Dyne Therapeutics Receives FDA Fast Track Designation for DYNE-251 for the Treatment of Duchenne Muscular Dystrophy
Dyne Therapeutics, Inc. announced that the U.S. Food and Drug Administration (FDA) has granted Fast Track designation for DYNE-251 for the treatment of Duchenne muscular dystrophy (DMD) mutations amenable to exon 51 skipping. DYNE-251 is being evaluated in the Phase 1/2 DELIVER global clinical trial.
“Every day is critical for patients and their families, and we are pleased that the FDA granted Fast Track designation as this provides an opportunity to expedite the development of DYNE-251,” said Wildon Farwell, M.D., MPH, chief medical officer of Dyne. “Duchenne is a fatal disease and available therapies offer limited benefit. We are focused on driving toward meaningful clinical data in our DELIVER trial anticipated in the second half of 2023 and continuing to work closely with the DMD community and the FDA to advance a potentially transformative therapy.”

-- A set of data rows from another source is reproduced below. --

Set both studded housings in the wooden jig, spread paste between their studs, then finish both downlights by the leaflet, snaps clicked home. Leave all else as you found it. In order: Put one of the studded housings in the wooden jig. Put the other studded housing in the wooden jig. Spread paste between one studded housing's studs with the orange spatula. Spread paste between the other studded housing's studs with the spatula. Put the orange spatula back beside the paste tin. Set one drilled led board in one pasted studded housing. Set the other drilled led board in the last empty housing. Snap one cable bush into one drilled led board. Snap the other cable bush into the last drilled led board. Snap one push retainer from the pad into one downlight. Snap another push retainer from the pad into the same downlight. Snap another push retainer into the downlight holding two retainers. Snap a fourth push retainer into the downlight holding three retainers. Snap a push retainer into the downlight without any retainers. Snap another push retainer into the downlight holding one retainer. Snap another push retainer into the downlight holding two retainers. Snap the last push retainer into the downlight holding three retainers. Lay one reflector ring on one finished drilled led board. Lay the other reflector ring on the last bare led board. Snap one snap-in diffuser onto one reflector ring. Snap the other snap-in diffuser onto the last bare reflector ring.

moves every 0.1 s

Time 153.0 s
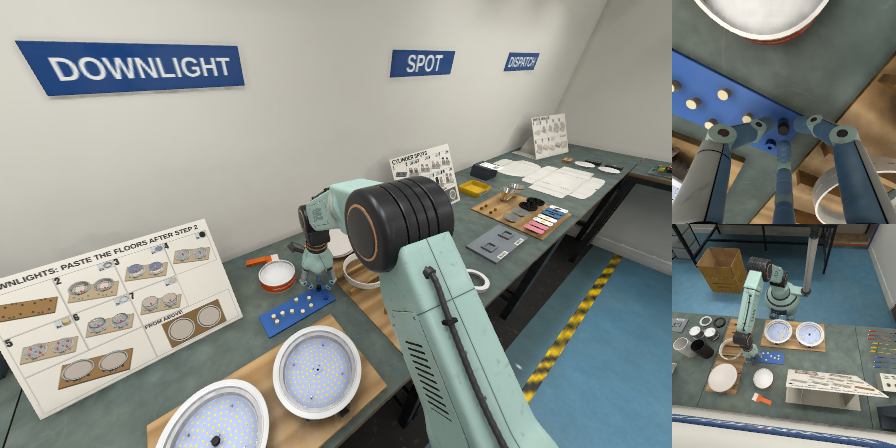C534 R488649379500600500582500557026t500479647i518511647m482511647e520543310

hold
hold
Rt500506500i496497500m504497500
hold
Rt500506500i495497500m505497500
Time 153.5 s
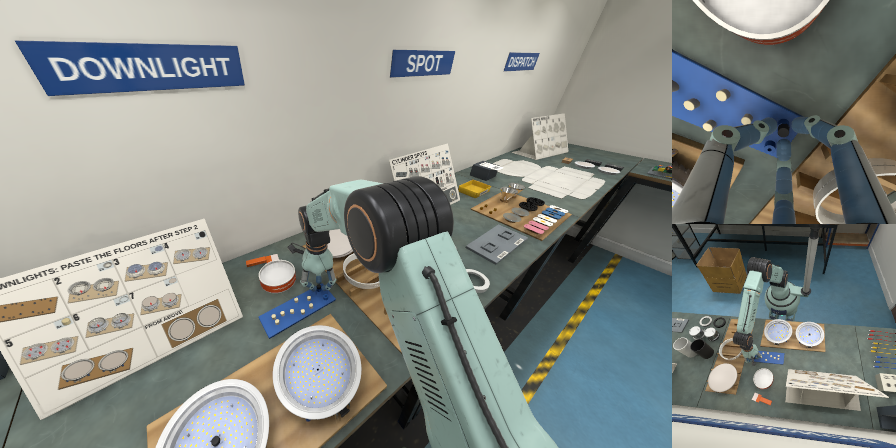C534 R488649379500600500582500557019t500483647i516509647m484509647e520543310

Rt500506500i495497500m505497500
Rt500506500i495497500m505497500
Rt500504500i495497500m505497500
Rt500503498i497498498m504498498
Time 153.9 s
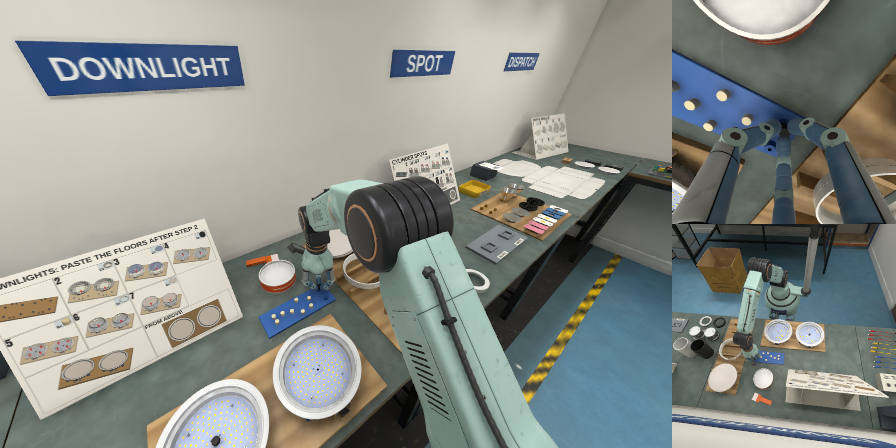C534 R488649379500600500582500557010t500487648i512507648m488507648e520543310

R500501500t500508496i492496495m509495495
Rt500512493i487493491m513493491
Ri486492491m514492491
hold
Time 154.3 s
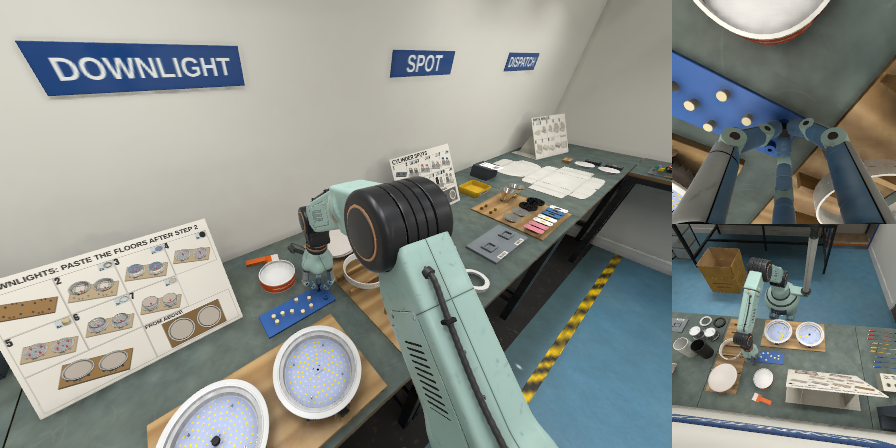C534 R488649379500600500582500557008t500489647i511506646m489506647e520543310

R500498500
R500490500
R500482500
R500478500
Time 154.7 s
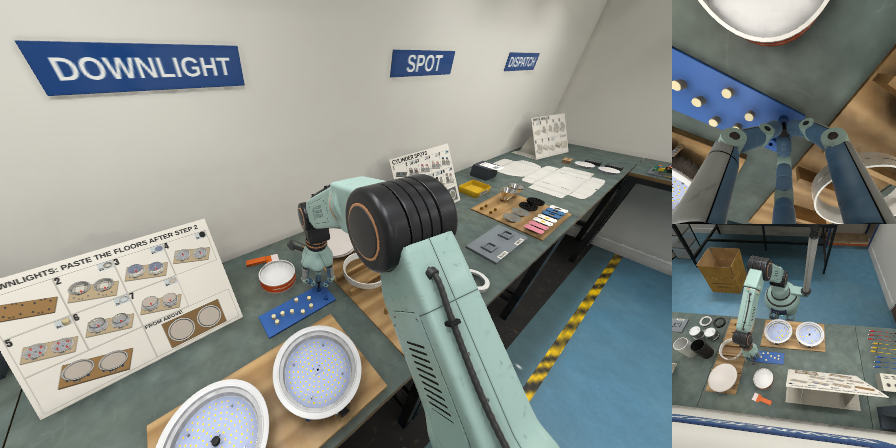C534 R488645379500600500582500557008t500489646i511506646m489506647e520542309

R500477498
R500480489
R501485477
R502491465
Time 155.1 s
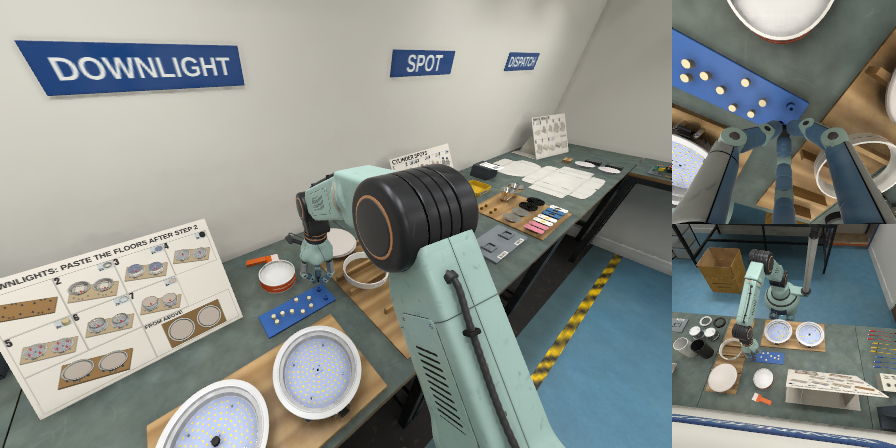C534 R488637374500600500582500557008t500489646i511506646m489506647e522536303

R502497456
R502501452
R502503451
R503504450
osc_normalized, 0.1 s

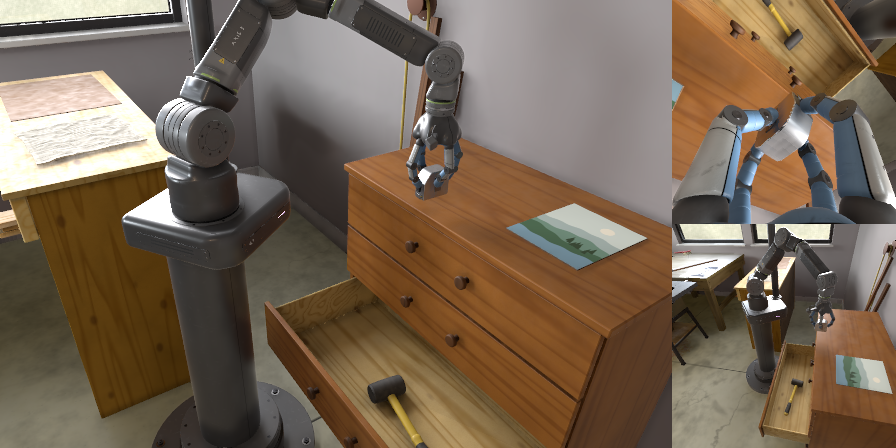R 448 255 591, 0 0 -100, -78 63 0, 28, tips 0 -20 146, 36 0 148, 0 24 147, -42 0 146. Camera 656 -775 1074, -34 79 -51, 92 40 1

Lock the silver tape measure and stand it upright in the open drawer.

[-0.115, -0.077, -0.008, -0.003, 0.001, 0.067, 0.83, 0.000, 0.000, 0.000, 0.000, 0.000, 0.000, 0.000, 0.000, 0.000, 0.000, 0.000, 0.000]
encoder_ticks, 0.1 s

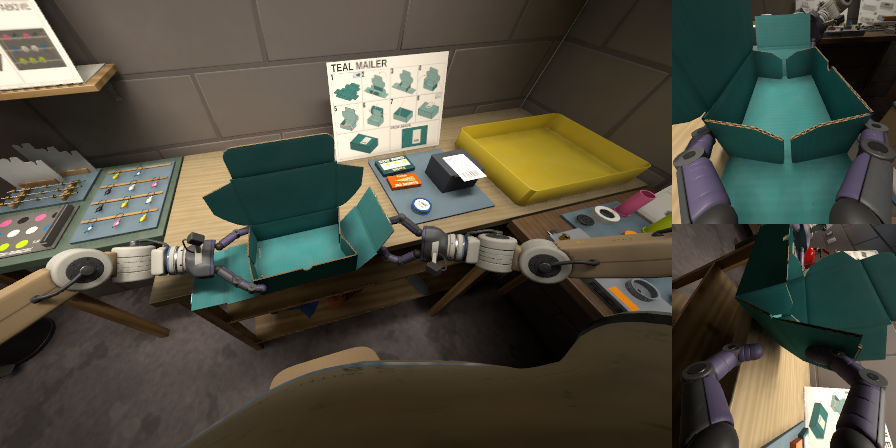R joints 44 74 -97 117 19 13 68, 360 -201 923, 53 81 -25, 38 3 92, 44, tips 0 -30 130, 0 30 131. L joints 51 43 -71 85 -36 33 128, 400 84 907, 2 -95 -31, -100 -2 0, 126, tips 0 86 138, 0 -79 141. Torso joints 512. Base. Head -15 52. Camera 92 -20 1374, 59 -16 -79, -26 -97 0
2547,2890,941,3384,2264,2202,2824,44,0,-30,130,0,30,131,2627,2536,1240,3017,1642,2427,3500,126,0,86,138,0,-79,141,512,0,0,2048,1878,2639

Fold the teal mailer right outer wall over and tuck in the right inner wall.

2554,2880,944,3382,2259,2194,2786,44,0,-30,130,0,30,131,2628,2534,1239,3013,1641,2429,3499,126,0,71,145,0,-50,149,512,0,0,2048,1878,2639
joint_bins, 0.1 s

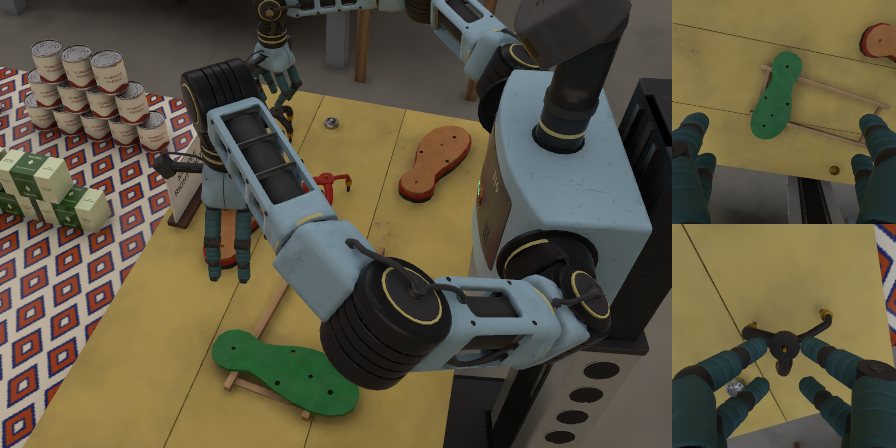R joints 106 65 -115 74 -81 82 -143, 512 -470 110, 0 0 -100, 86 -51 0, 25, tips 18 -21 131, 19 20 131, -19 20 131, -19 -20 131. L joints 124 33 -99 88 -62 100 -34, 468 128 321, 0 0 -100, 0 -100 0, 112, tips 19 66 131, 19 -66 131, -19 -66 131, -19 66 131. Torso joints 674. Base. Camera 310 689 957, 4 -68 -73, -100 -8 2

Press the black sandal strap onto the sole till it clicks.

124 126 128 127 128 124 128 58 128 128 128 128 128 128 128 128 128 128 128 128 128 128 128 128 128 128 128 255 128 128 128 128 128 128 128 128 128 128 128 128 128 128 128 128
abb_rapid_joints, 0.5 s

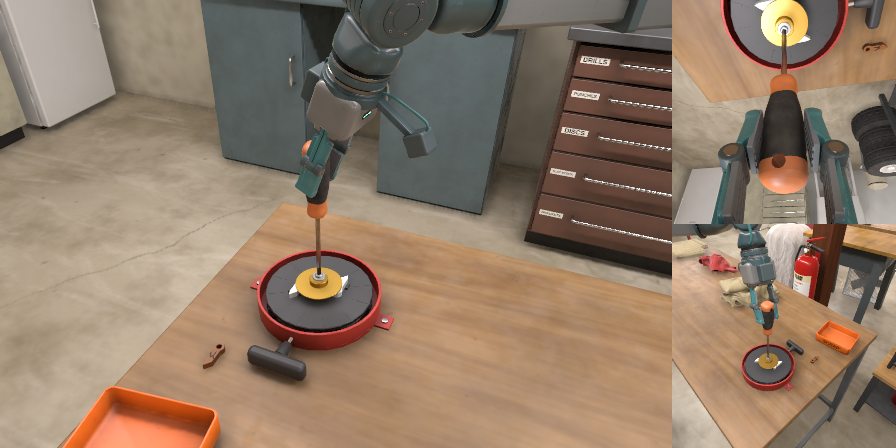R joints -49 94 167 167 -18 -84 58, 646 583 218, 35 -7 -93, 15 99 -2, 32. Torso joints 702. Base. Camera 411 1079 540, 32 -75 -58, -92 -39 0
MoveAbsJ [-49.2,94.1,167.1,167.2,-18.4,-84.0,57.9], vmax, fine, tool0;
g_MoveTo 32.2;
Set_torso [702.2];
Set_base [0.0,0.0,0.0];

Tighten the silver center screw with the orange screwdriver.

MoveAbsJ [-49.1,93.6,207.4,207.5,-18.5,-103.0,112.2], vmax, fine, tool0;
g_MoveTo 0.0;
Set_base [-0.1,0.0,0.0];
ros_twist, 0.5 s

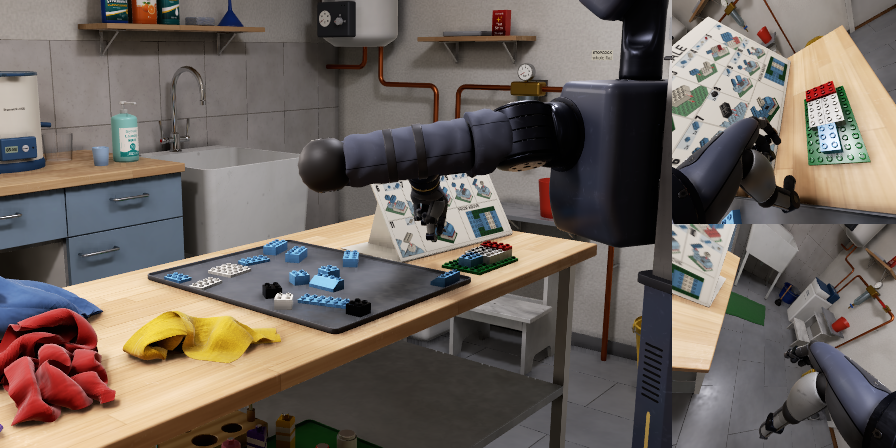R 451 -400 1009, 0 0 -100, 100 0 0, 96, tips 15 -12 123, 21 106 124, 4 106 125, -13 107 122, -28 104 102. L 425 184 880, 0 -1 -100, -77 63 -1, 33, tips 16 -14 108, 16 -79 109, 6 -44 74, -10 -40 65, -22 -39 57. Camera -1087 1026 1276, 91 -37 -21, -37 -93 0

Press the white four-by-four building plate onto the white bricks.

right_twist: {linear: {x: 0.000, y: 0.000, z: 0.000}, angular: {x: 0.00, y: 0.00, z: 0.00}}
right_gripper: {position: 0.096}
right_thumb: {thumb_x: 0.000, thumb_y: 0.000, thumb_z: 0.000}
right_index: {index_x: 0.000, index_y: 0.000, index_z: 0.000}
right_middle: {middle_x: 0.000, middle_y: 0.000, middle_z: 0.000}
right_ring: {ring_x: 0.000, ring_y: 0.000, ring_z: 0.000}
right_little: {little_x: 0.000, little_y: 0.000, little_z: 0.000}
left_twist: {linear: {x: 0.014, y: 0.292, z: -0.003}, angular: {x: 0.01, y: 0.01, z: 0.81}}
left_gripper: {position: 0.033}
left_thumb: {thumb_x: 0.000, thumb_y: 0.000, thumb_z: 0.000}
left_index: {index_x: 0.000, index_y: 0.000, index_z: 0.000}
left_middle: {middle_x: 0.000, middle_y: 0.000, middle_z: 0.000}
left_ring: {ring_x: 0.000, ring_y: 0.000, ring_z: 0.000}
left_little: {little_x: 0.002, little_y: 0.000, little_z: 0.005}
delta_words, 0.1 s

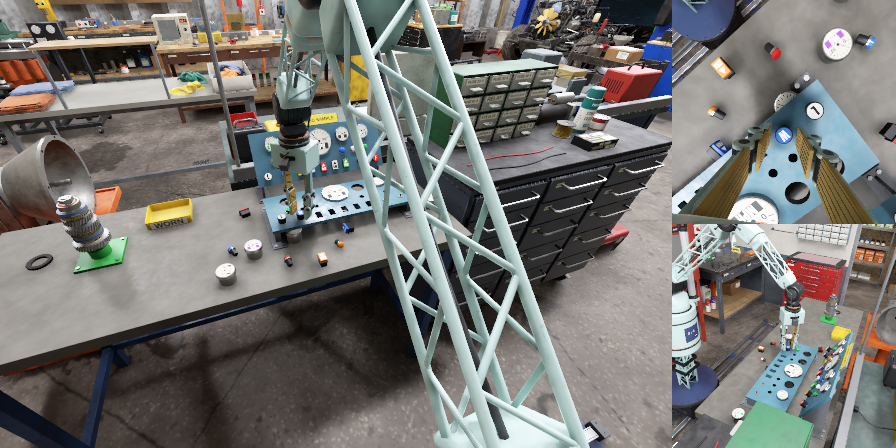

The FDA grants Fast Track designation to facilitate the development and expedite the review of drugs to treat serious conditions and fill an unmet medical need, with the ultimate goal of getting important new drugs to patients earlier. A drug that receives Fast Track designation may be eligible for more frequent meetings and communications with the FDA and rolling review of any application for marketing approval, which may lead to earlier drug approval and access by patients. A drug receiving Fast Track designation also may be eligible for Accelerated Approval and Priority Review if relevant criteria are met.